To build TFSA income:

  • Start early
  • Focus on dividend-paying stocks
  • Use Dividend Reinvestment Plans (DRIPs) to maximize compounding

A Strong Pick: goeasy (TSX:GSY)

goeasy, a Canadian non-prime lender, offers a compelling investment opportunity due to its impressive 20%–30% annual dividend growth. The company rewards shareholders through dividends and share buybacks, reducing share count and increasing dividends per share over time.

Despite a pause in dividend growth post-2008–09 financial crisis, goeasy rebounded with a stronger risk control model. Its resilience and consistent performance make it an excellent long-term investment.

Sample Investment Outlook

  • $10,000 investment = 49 shares
  • Current dividend (2025): $5.84/share = $286.16 annually
  • In 10 years (assuming 20% annual growth): approx. $1,476 per year

This dividend income could be reinvested in other blue-chip dividend stocks like Canadian Natural Resources, further enhancing your TFSA passive income stream.

The path to a secure retirement in Canada involves strategic decisions about when to claim benefits and how to optimize your income streams.

By understanding CPP eligibility at age 60, maintaining flexibility with employment, and investing wisely through your TFSA, you can significantly enhance your financial well-being.

Consider adding high-growth dividend stocks like goeasy to your portfolio for long-term income potential—while enjoying tax benefits and protecting your OAS eligibility.

FAQs

Can I collect CPP while still working?

Yes, you can collect CPP from age 60 without retiring.
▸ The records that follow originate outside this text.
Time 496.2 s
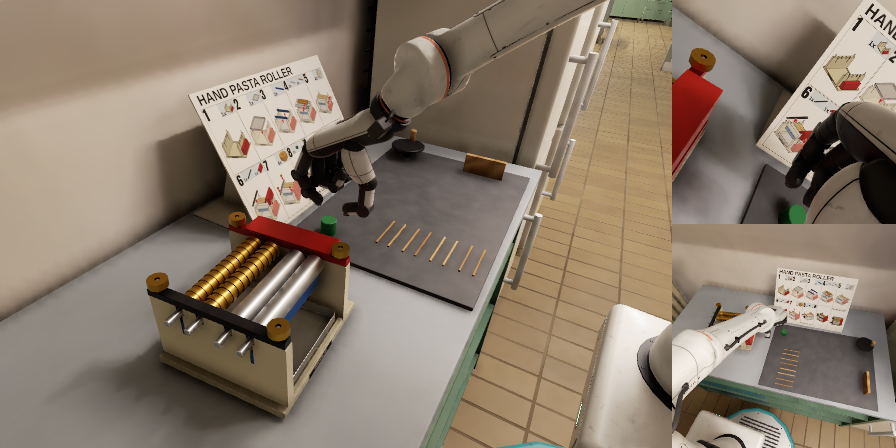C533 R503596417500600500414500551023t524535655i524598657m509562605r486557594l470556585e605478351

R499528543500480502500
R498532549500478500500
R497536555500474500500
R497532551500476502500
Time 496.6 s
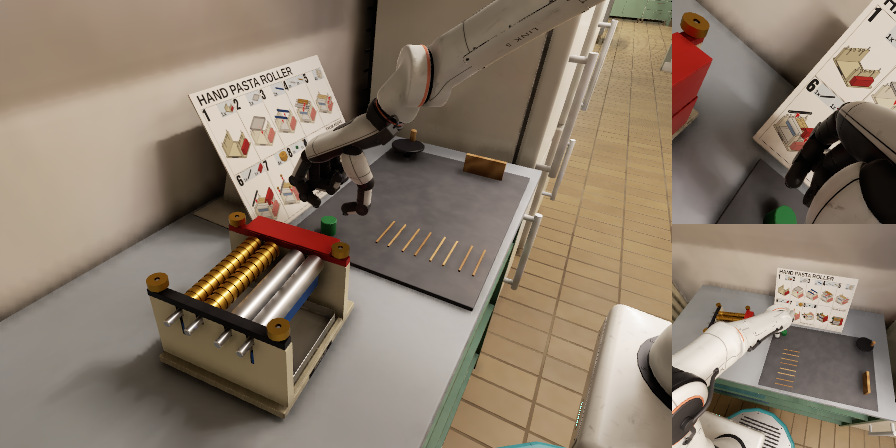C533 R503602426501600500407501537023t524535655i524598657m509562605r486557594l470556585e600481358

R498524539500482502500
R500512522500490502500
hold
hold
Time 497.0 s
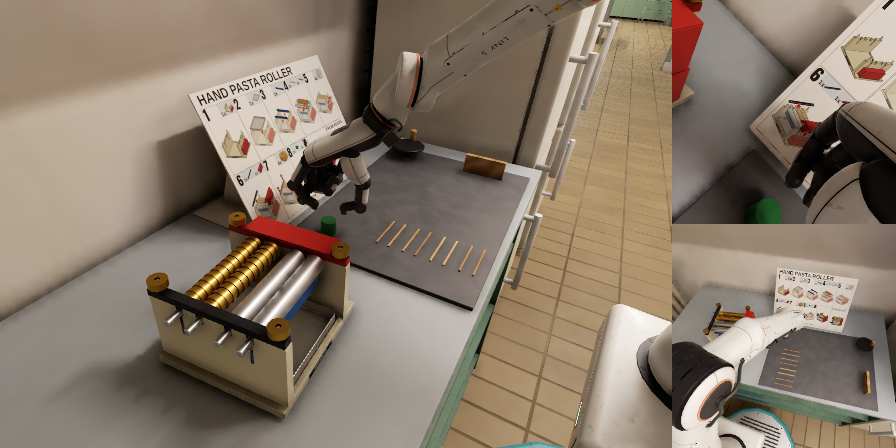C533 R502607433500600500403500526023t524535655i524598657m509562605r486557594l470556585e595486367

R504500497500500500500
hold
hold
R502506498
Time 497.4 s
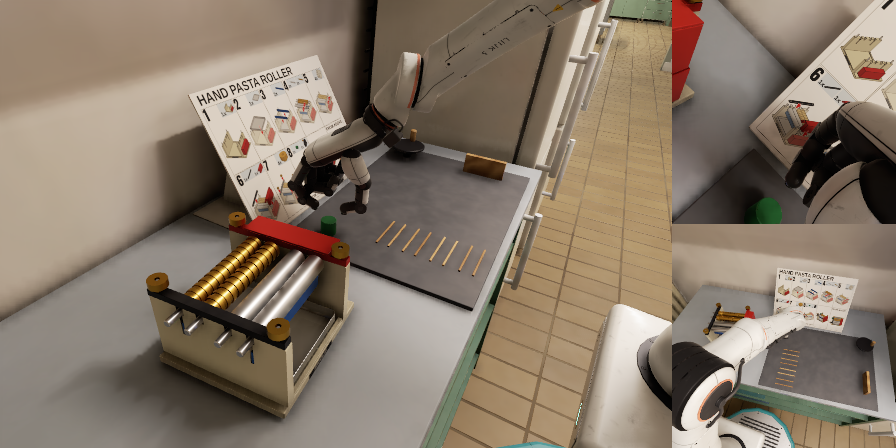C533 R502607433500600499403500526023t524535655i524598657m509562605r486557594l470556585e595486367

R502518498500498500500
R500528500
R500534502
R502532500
Contributions remain mandatory until 65 if you continue working.

Will TFSA income affect my OAS or GIS eligibility?

No. TFSA income is not considered taxable, so it won’t affect OAS clawbacks or your GIS eligibility.

Is it better to delay CPP until age 70?

It depends on your health, financial need, and employment status. While delaying increases the monthly amount, it may not suit everyone.